Psychedelic N,N-Dimethyltryptamine and 5-Methoxy-N,N-Dimethyltryptamine Modulate Innate and Adaptive Inflammatory Responses through the Sigma-1 Receptor of Human Monocyte-Derived Dendritic Cells

Sigma-1 (sigmar-1) is an endoplasmic reticulum–associated chaperone receptor expressed in the central nervous system and in immune cells, and earlier studies in rodents implicated it in cell survival, neuronal differentiation and immunosuppression. Previous work has shown that sigmar-1 ligation can increase anti-inflammatory IL-10 and suppress pro-inflammatory mediators in vivo, and that endogenous indole alkaloids such as N,N-dimethyltryptamine (NN-DMT) and 5-methoxy-N,N-dimethyltryptamine (5-MeO-DMT) bind sigmar-1. However, the role of sigmar-1 and its endogenous ligands in human myeloid immune cells, particularly monocyte-derived dendritic cells (moDCs), had not been characterised. Szabo and colleagues set out to determine whether NN-DMT and 5-MeO-DMT modulate inflammatory responses of human primary moDCs via the sigma-1 receptor. The study tested effects on innate cytokine responses to Toll-like and RIG-I–like receptor agonists and on subsequent moDC-driven CD4+ T-cell polarisation, and used gene-silencing and a selective sigmar-1 agonist to probe receptor dependence. The broader aim was to evaluate whether DMT–sigmar-1 signalling could represent a regulatory axis relevant to chronic inflammatory and autoimmune conditions affecting the CNS and peripheral tissues.

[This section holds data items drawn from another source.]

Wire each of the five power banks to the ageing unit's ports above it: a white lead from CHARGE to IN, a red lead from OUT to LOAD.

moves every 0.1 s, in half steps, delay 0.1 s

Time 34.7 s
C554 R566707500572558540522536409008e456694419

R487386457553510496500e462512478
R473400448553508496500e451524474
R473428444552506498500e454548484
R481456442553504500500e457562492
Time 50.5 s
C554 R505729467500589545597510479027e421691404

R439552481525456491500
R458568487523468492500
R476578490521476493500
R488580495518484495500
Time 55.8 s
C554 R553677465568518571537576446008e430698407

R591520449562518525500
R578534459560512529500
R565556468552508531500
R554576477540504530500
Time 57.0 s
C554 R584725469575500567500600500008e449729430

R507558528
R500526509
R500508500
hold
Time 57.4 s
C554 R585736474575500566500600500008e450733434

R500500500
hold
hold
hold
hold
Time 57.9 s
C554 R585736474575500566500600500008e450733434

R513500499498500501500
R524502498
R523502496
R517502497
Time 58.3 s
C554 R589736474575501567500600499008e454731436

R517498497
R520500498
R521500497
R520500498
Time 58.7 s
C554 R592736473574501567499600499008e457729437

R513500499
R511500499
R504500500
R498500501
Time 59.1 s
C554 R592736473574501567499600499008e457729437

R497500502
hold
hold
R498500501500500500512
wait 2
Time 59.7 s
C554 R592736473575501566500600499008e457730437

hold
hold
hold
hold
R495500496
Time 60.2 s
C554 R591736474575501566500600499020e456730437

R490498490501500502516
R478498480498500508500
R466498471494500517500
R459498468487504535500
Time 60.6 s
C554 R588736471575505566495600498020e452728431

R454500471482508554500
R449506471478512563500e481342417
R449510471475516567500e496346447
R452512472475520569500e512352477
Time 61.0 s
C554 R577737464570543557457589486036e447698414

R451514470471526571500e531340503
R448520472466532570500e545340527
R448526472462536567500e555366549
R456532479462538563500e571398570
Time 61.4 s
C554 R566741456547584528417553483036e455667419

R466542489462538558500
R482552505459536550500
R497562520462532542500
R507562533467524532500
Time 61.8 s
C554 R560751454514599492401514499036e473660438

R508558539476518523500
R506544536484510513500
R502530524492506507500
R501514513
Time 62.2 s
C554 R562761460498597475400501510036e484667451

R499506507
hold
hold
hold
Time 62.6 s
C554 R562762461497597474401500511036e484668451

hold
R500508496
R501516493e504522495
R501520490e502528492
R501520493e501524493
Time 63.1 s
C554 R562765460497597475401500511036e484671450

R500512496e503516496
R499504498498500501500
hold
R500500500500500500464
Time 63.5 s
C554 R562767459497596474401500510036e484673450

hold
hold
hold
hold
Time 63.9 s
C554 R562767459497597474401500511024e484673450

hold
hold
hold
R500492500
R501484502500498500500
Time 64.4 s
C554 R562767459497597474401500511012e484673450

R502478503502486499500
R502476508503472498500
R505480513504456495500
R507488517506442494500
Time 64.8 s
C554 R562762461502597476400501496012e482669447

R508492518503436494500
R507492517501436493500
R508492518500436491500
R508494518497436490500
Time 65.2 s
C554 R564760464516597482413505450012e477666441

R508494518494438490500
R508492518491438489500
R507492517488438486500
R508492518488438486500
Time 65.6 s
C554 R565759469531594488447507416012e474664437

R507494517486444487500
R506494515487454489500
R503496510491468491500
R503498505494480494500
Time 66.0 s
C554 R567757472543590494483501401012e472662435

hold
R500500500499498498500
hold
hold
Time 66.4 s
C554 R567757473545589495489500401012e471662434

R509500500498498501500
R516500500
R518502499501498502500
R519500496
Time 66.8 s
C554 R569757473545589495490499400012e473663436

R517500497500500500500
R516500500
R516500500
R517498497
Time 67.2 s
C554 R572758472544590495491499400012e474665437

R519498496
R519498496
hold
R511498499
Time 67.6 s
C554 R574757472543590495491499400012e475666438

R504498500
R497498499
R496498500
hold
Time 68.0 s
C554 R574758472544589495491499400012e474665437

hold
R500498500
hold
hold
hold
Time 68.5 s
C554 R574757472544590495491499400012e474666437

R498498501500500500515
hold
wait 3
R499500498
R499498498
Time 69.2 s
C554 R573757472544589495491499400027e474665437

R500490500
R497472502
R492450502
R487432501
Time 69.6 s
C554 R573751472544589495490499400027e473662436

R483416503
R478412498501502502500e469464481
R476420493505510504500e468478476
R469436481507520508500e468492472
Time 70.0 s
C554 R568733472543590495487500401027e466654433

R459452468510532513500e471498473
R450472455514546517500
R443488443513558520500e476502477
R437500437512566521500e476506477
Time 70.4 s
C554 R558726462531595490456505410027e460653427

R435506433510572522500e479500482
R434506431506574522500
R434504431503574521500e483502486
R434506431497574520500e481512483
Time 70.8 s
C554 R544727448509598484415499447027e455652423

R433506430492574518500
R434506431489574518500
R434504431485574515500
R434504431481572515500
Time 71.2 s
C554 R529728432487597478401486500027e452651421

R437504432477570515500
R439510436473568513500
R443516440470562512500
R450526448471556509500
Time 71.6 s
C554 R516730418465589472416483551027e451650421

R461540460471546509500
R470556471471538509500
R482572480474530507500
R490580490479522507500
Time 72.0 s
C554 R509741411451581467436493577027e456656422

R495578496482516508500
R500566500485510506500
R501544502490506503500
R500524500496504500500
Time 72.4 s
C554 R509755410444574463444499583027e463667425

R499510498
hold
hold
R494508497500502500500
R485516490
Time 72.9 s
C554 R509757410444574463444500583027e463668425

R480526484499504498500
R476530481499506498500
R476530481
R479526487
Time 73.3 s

Human peripheral blood mononuclear cells were obtained from healthy donors; monocytes were isolated by positive selection with anti-CD14 microbeads and differentiated into monocyte-derived dendritic cells in serum-free AIMV medium with GM-CSF and IL-4. Autologous naive CD4+ T cells were isolated from the same donors for co-culture assays. The extracted text does not clearly report the final sample size or the number of donors used for every assay, though several experiments state replication across multiple donors. MoDCs were activated with pathogen-associated stimuli: bacterial lipopolysaccharide (LPS) and high-molecular-weight polyinosinic:polycytidylic acid (polyI:C) at working concentrations reported in the extraction as 500 ng/ml and 20 mg/ml respectively (the polyI:C concentration as extracted may be misformatted). Pretreatments with NN-DMT, 5-MeO-DMT and the selective sigmar-1 agonist PRE-084 were applied 1 hour prior to activation; the tryptamines and PRE-084 were used at a working concentration reported as 100 mM in the extracted text. Inactivated influenza A virus and heat-killed Escherichia coli were used as pathogen loads to assess antigen-driven T-cell responses; the precise inocula are reported in the extraction but the numerical formatting is unclear. Outcomes measured included gene expression by quantitative PCR (QPCR) using TaqMan assays with 36B4 as the normaliser, protein expression by Western blotting for OPRS1/sigmar-1 and β-actin, and cytokine concentrations in culture supernatants (IL-1β, IL-6, TNF-α, IL-8 and IL-10) by ELISA 24 hours after activation. Functional T-cell priming was assessed by ELISPOT detection of IFNγ (Th1) and IL-17 (Th17) producing CD4+ T cells after 4-day co-culture of activated moDCs with autologous naive CD4+ T cells. Gene-specific knockdown of SIGMAR1 was performed by electroporation of a mix of SIGMAR1 siRNAs (square-wave pulse, 500 V, 0.5 ms); silencing efficacy was checked by Western blot two days post-transfection. Statistical analyses used t-tests for two-group comparisons and one-way ANOVA with Bonferroni post hoc testing for multiple comparisons; data are presented as mean ± SEM.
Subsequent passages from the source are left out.